Escalating neo-Nazi violence forces refugee issue to forefront in Germany

September 06, 1992|By Los Angeles Times

BONN, Germany -- Against a backdrop of nightly firebombings and neo-Nazis hurling stones at foreigners, a skittish Germany is locked in a battle with its own past as it struggles to cope politically, psychologically and physically with an ever-swelling tide of foreign asylum-seekers.

For the past two weeks, the formerly Communist eastern part of the country has been rocked by racist violence by mostly young right-wing extremists who, authorities say, are becoming bolder, more brutal and -- on the surface, at least -- more popular.

Police said yesterday that neo-Nazis had launched new assaults on refugee homes in at least 10 east German cities.

A crowd of 150 young extremists threw rocks and firebombs at a refugee processing center in Eisenhuettenstadt, near the Polish border. They were driven back by police, who arrested seven people.

In the northern city of of Greifswald, a kindergarten that was to house some of the refugees seeking asylum in Germany was burned down during the night. Police there said they had no suspects.

Firebomb and rock-throwing attacks also were reported in the east German cities of Brandenburg, Koblenz, Luebbenau, Prenzlau, Kremmen, Neustadt, Wernigerode and Gandow-Lenzen. Police said they arrested 11 people in Kremmen.

No serious injuries were reported in the overnight attacks, but the violence bolstered calls for tougher laws to fight the unrest.

When the Bundestag, or lower house of Parliament, returns from summer recess tomorrow, the refugee issue is expected to dominate debate as Chancellor Helmut Kohl's center-right coalition seeks to tighten the country's liberal asylum laws.

"If it goes any farther, if the politicians don't change things, then Germany could repeat its history," said a spokesman for the radical-right Free German Workers' Party, who would not give his name in a telephone interview.

Police had previously reported right-wing attacks on refugee centers before dawn Friday in Eisenhuettenstadt; in Luebben, about 75 miles southeast of Berlin; in Biesenthal outside the eastern part of the capital, and in the western city of Leverkusen, where ethnic Germans from the former Soviet Union are housed.

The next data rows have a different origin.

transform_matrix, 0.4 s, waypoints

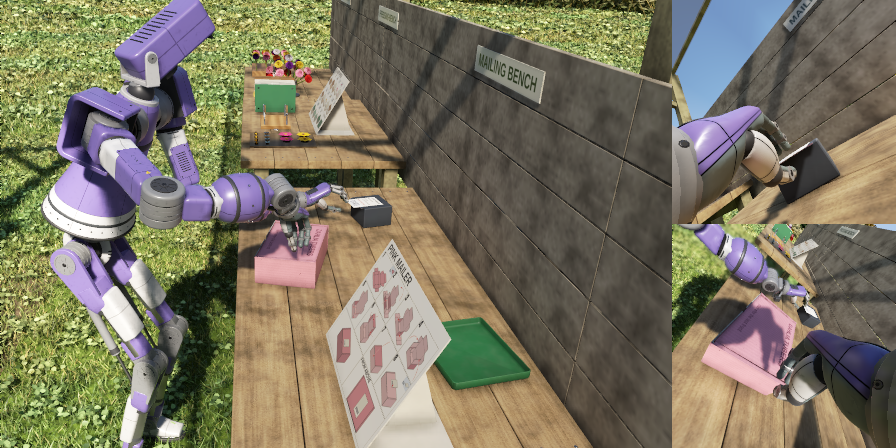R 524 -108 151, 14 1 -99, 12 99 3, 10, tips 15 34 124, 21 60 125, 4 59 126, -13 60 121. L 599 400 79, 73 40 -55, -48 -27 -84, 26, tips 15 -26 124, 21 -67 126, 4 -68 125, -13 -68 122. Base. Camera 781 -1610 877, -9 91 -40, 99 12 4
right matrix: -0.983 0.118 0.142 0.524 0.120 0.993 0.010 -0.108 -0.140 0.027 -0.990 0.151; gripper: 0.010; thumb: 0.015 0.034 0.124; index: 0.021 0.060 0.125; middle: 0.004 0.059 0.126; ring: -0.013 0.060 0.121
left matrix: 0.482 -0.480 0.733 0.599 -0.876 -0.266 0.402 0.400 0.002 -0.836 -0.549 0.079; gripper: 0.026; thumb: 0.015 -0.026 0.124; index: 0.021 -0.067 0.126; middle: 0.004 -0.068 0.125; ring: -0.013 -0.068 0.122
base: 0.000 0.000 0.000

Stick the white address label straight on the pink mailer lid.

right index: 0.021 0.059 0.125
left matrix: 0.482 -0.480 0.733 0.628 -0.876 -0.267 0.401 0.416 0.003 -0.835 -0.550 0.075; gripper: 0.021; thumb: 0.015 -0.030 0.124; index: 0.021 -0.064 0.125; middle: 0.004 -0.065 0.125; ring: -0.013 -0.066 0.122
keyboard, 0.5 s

Eisenhuettenstadt saw the worst of the violence. About 200 police and border guards fought for two hours with 60 rock-throwing extremists who tried to storm a refugee center that had been attacked a week before. Five police cars were wrecked, injuring one police officer, and four radicals were arrested.

Pressure to quell the spate of attacks against refugee hostels grew Friday as both the United States and Russia expressed concern over the spreading violence. Police, but no foreigners, have been injured in the recent incidents.

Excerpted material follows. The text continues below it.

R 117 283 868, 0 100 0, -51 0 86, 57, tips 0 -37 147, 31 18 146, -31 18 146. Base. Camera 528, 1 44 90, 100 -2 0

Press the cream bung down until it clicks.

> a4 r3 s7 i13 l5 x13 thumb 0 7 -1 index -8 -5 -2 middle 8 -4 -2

The Russian Foreign Ministry issued a statement saying that it was "following with concern the growth of nationalistic and right-wing extremist feelings in Germany . . . accompanied by pogroms and violent actions against foreigners."

The U.S. State Department also issued a statement, saying that "apprehensions about this phenomenon" had been raised "repeatedly in meetings with German officials."

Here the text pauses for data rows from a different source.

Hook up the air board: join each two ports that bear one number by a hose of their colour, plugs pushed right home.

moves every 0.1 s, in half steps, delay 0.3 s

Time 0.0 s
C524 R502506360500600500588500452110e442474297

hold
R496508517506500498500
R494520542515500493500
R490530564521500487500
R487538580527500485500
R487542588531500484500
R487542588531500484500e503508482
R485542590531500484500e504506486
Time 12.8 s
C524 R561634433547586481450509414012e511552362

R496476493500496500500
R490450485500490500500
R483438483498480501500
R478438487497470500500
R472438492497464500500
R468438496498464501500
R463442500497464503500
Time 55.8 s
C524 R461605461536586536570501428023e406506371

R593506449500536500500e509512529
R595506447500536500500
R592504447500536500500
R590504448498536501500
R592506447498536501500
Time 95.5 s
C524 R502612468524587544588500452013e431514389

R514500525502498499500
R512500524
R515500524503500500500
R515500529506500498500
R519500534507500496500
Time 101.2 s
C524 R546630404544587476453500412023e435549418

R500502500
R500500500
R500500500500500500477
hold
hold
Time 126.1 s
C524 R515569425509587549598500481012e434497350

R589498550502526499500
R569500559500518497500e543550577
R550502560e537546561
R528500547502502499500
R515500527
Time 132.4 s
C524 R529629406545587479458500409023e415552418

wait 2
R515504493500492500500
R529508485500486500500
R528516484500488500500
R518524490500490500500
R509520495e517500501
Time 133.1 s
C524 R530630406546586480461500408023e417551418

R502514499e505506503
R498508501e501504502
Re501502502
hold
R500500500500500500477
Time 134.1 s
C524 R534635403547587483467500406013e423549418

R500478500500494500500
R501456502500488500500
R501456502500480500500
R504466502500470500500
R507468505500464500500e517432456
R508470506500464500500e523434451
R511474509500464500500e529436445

The opposition Social Democrats, having recently abandoned their strict stance against any limits to the asylum law, called Friday for Mr. Kohl to hold a crisis meeting on racism with key politicians, church and community leaders.

Mr. Kohl's own Christian Democrats called the attacks on foreigners a disgrace to Germany.

"We demand that the full force of the law is used against anyone who endangers the lives of people, sets houses on fire or incites hatred against foreigners," the Christian Democratic Union said in a statement Friday after a policy meeting.

Civil servants charged with processing the refugees also demanded action and criticized police for moving too slowly.